Q1: Can the UNKNOWN CT operate on a 10kV domestic system?
A1: Yes. While rated for 11kV per IEC standards (U_m = 12 kV), it is fully compatible with 10kV Chinese networks, as the insulation level (28 kV withstand) exceeds the 10kV system’s maximum operating voltage.

Q2: What is the minimum detectable ground-fault current?
A2: In zero-sequence configuration with 5P10 class, it can reliably detect residual currents as low as 0.5 A, depending on relay sensitivity and secondary burden.
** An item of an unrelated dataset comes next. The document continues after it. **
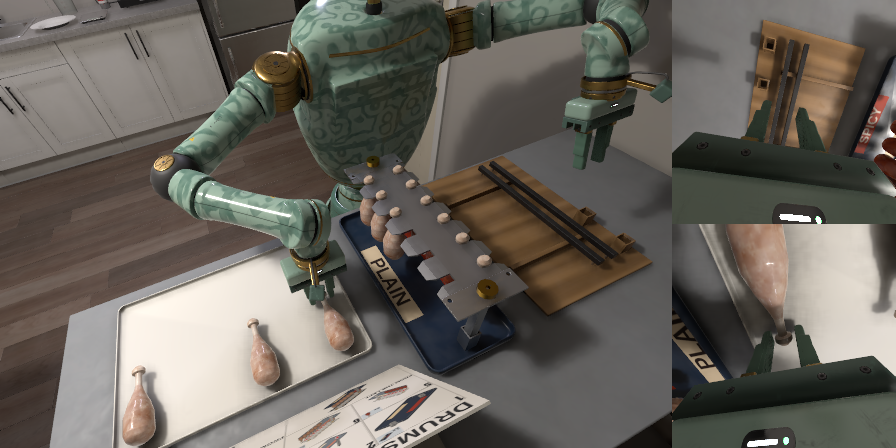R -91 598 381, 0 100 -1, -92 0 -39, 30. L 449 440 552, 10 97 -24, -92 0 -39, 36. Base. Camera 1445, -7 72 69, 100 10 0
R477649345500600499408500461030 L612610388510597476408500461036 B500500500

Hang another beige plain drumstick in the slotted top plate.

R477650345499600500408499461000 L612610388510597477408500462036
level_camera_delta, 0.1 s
Q3: Is the resin housing UV-resistant?
A3: Yes. The cycloaliphatic epoxy formulation includes UV stabilizers, validated per IEC 60068-2-5 for 10,000 hours of accelerated weathering.

Q4: Can I use a 1 A secondary with existing 5 A relays?
A4: Only with matching current scaling in the relay settings or external burden adjustment. Never connect mismatched CT secondaries without engineering review.

Q5: What causes ratio error drift over time?
A5: Primary causes include core aging from repeated saturation, moisture ingress degrading insulation, or mechanical stress on windings. Regular excitation testing detects early signs.